Great to hear that the format worked so well! What about Faith's book? Julia said "Yes I love the diagrams that feature on almost every page of the book, showing for example the different kinds of flower structures (image on right), or what 'whorled leaves' look like. I also liked the way Faith’s pocket guide has a glossary of plant terms and uses straightforward language wherever possible, e.g. she talks about flowers having either radial symmetry (slice them in half anywhere you like and the two halves would be identical) or else mirror symmetry (where there's only one place to slice them if you want two identical halves). Many beginner botanists will find that easier to understand and remember than 'zygomorphic vs actinomorphic' as used in Stace's ID keys."

Faith has certainly been building a reputation in recent years for helpful workshops and user-friendly booklets that help demystify how we identify plants including grasses, sedges and rushes, and those tricky yellow composites aka dandelion lookalikes. If you missed out on this online workshop, you can order all Faith's booklets from her website.

Jim McIntosh said “Faith’s Pocket Guide to Wildflower Families is a great way into the sometimes confusing world of wildflower ID! A total of 46 people participated on the day, and Aileen, our tutor, guided students clearly and concisely through naming plant parts, how to use the booklet to identify common plant families (e.g. the Rose family, image on left)  and how to use books like Collins Wild Flower Guide to pinpoint the species. We used the breaks to give students short exercises and asked them to photograph five flowering plants and identify their families, and the species, as (optional) homework. Participants were able to ask questions at any time during the session and we had a bit of fun with an interactive online poll. The session was recorded and you can watch the video here on the Training playlist on our BSBI YouTube channel”.
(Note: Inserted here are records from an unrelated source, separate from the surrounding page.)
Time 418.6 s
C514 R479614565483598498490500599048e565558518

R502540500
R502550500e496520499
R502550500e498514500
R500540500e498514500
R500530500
Another of Faith's pre-Covid workshops

Julia said that "Getting out and practising after an online course certainly helped consolidate our learning. The whole workshop really made me think about the different ways we ID plants - it's so easy to play 'plant snap' and try to match our plant to a picture in a book, rather than keying it out properly, but picture-matching is not always reliable - much better to learn how to do the job properly, and this online workshop was a huge step in the right direction" 

So, a vote of confidence from Julia but how does an online workshop compare against a more conventional beginner ID session in the field? We'll soon have a chance to find out because on the same day that Julia was attending the online workshop, BSBI's new Fundraising Manager Sarah Woods was attending a field meeting for beginners in Cambridgeshire with County Recorder Jonathan Shanklin. She has promised to send a short report so watch this space!